As I write this, Dad has been laid to rest for about 36 hours. It seems so much longer since just yesterday morning when the funeral was happening. There was a wonderful turnout, around 40 people. Many were friends, more of Sis or me than of Dad’s, but they came to honor him. All things went well. I was a pallbearer, only once feeling like my balance was going. I decided I WAS going to help carry that casket, so I did.
Since the service, Mom and Sis have kept busy. I don’t fully know how all this is affecting them. What I do know is how it is affecting me. I have been worn out and a bit depressed since the service ended. I have slept quite a bit, though not necessarily too long. I got in about 7 hours last night and a 4 hour nap today. I didn’t sleep well, so it wasn’t 11 hours of sleep or rest. The headache is mostly gone and I have been able to keep active and work, mostly on my computer. I haven’t left the house today, but that’s not really abnormal either.
My abnormal feelings have come in the form of being restless and yet not wanting to go anywhere either. Dad and I had a usual relationship, I guess. We didn’t get along well when I was young. He was working a lot and trying to write a book or something to get ahead. I saw it as he didn’t want to spend time with me. I got to know Mom better and didn’t really enjoy him being home.
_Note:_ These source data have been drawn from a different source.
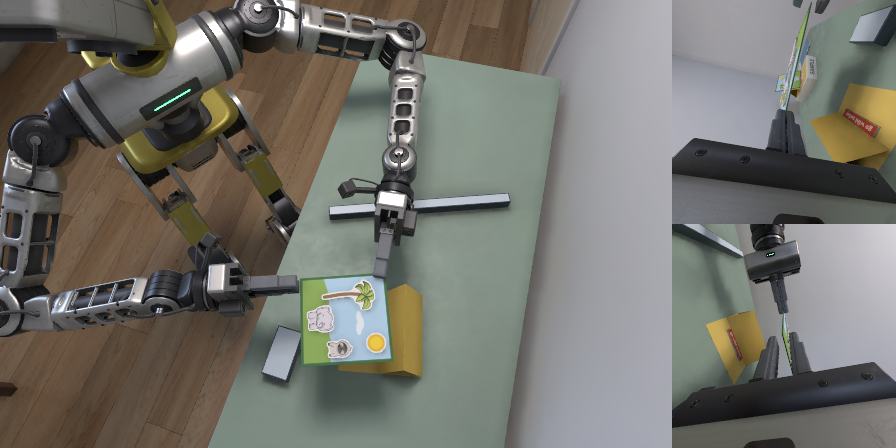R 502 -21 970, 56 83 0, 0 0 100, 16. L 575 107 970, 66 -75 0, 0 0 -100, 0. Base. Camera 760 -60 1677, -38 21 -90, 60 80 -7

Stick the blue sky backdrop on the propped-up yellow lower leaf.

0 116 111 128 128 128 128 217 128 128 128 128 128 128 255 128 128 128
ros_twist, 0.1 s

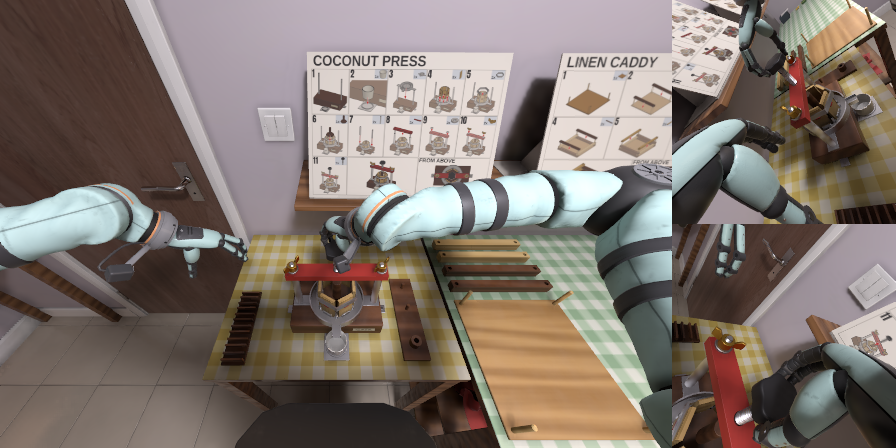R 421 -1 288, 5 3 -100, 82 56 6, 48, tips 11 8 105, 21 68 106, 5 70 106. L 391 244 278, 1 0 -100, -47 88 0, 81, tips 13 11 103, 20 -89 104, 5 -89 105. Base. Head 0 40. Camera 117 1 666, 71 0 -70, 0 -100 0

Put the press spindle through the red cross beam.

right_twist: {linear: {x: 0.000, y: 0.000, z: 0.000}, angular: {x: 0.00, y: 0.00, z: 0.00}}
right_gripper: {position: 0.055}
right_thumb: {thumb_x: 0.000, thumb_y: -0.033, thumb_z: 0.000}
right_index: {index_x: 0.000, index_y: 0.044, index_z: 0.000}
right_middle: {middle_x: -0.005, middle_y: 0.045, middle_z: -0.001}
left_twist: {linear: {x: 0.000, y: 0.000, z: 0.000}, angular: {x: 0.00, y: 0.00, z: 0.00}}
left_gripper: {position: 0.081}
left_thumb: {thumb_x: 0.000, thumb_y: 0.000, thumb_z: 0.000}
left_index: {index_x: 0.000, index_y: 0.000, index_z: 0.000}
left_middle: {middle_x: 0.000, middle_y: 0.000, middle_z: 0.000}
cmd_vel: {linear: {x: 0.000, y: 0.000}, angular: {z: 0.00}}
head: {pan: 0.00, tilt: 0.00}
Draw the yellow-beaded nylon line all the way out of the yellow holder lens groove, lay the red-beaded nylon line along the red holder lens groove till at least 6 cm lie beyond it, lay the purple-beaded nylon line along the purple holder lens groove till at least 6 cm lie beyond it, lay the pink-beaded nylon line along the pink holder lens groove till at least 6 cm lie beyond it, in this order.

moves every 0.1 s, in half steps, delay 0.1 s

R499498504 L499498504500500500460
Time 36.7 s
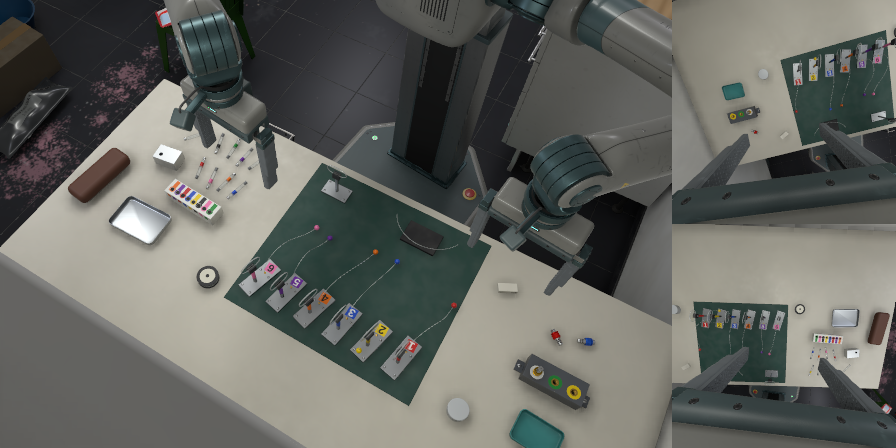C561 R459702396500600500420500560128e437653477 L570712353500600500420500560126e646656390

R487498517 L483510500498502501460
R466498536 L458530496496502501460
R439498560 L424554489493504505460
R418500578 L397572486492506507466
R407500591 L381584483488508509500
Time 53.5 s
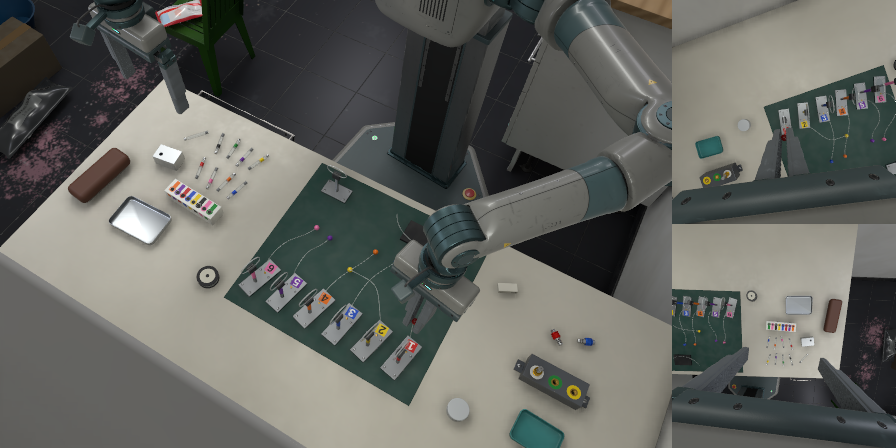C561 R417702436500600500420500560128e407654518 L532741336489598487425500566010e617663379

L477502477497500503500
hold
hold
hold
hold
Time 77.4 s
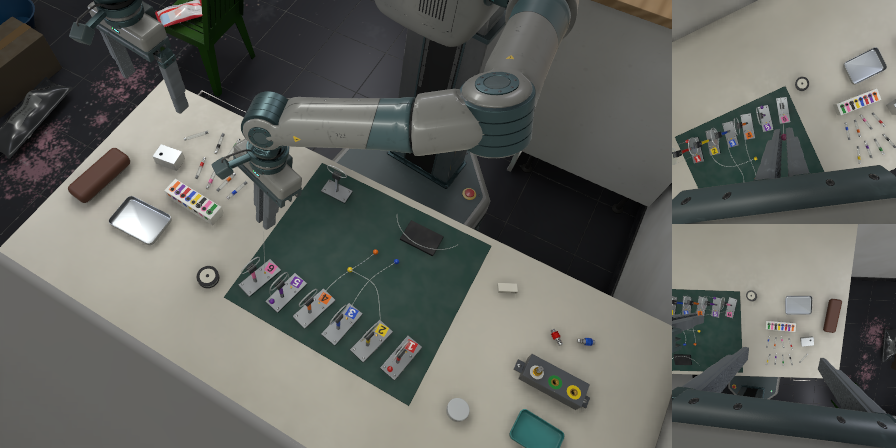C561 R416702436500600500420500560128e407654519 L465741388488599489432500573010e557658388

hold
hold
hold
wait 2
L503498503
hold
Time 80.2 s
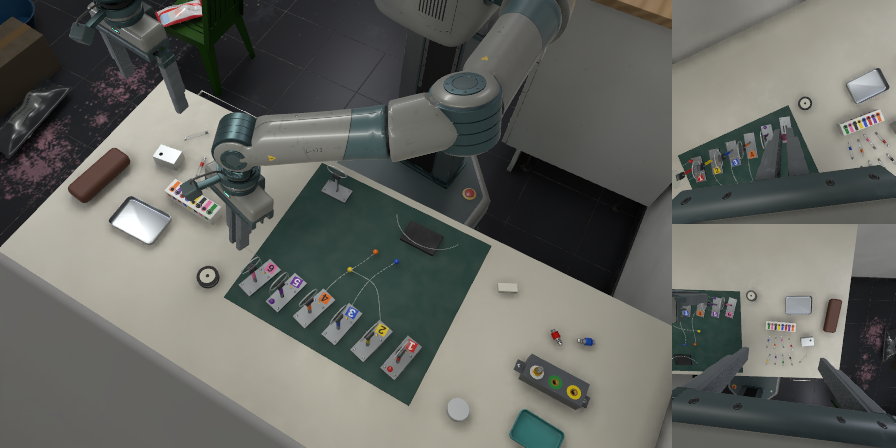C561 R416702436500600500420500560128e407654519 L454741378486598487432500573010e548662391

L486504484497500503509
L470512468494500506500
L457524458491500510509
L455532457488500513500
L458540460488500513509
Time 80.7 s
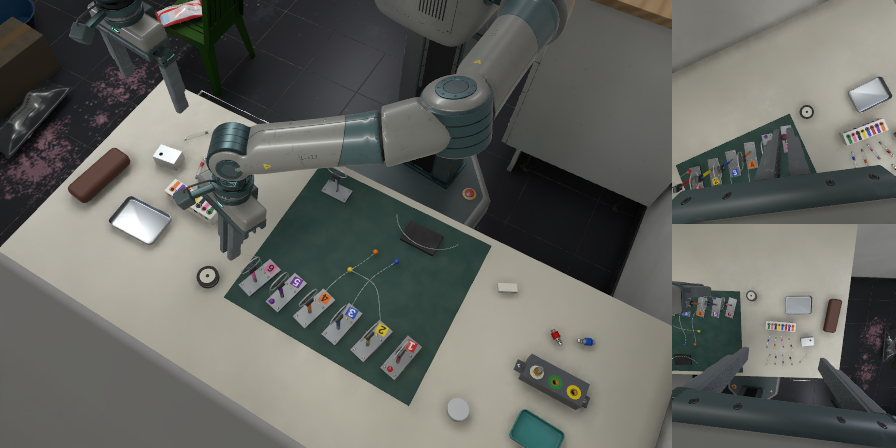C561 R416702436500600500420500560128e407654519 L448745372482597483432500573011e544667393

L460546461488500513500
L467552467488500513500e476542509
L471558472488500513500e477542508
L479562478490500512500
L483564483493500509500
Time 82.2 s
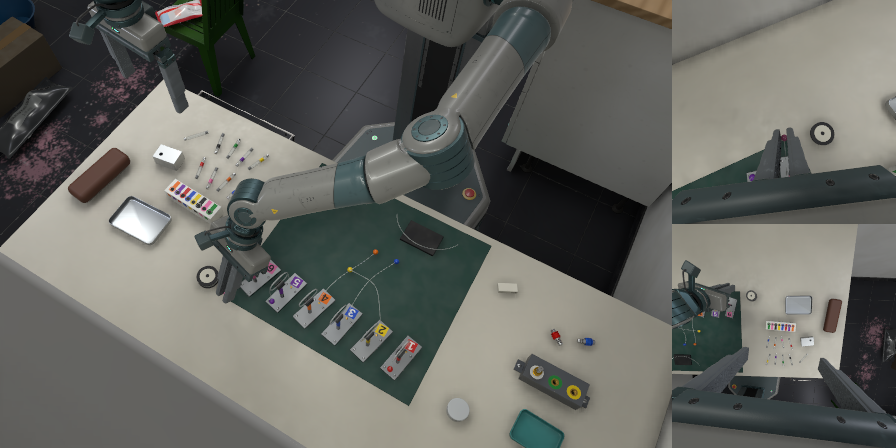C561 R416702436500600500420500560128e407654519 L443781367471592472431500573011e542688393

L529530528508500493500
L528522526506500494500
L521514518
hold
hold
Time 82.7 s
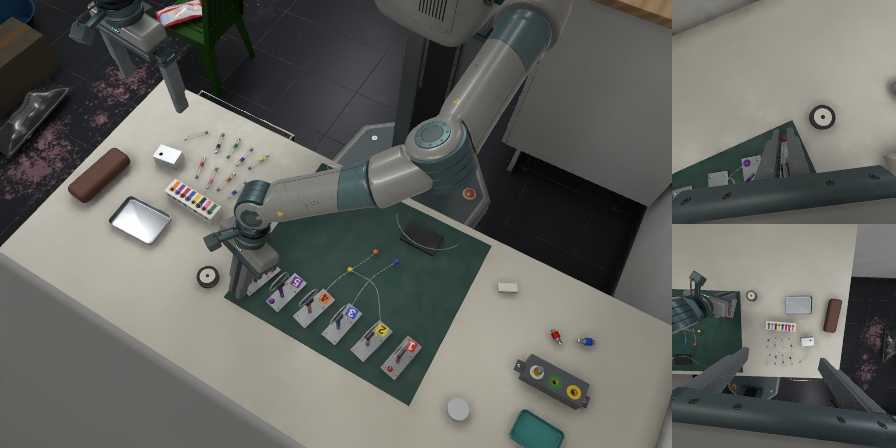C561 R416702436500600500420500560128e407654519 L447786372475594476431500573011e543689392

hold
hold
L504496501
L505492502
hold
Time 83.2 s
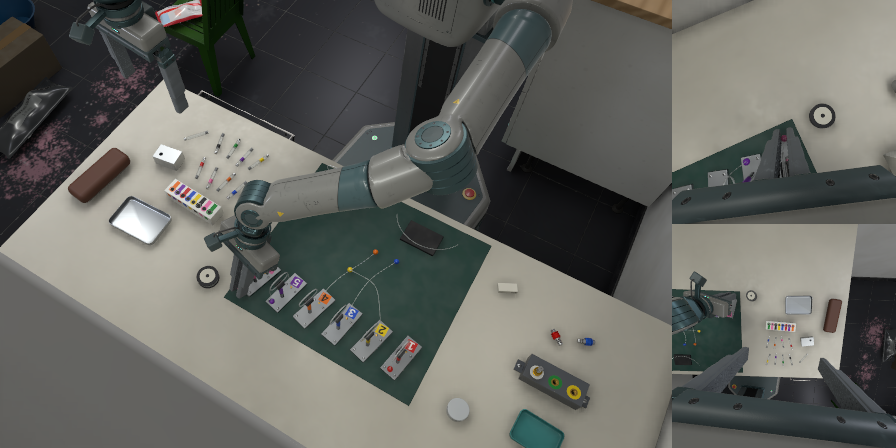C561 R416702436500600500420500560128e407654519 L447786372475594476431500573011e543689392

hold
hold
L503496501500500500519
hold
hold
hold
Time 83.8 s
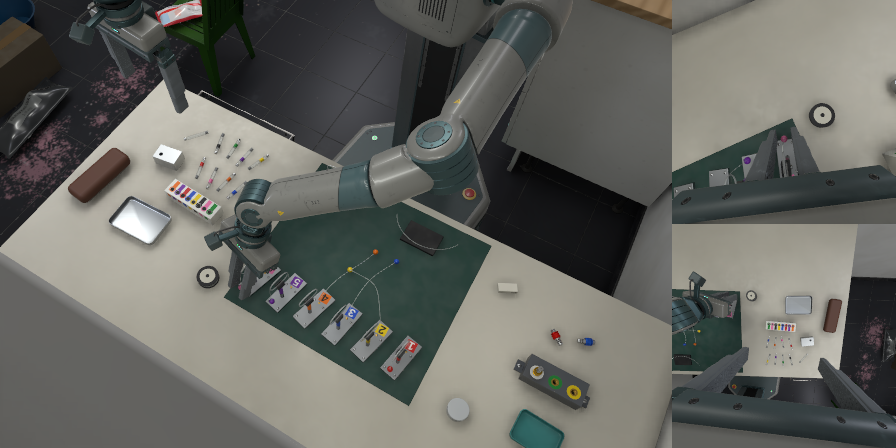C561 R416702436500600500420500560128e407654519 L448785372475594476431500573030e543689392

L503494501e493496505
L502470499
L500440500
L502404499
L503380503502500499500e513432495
We disagreed a lot while I grew up, but I didn’t always say anything; after all, I was passive. My first divorce was a huge mess and he was very angry with me for leaving my family. He understood later, but it was tense for awhile.
After my stroke, things were really different. I was no longer quiet or passive and spoke out more. I never really knew if he preferred it that way or not, but we seemed to get along better. I visited 4-5 days a week when he was in the nursing home. I wanted him to have company and do things, so he didn’t become very depressive and give up. We played about 15 games of chess a week. He almost always insisted I play white, so I always made the same 1st move P-K4 (I know that’s not the way you write it now, but too bad). He won several; I won about 80-85%, I suppose.
What I know is that, even though we didn’t get along for a lot of our lives, I loved him and he loved me. We didn’t always show it well, but still, we knew. At the end, we said it a lot. I am happy for those times. Otherwise, I might never have really known my Dad.
Love you, Dad, and miss you.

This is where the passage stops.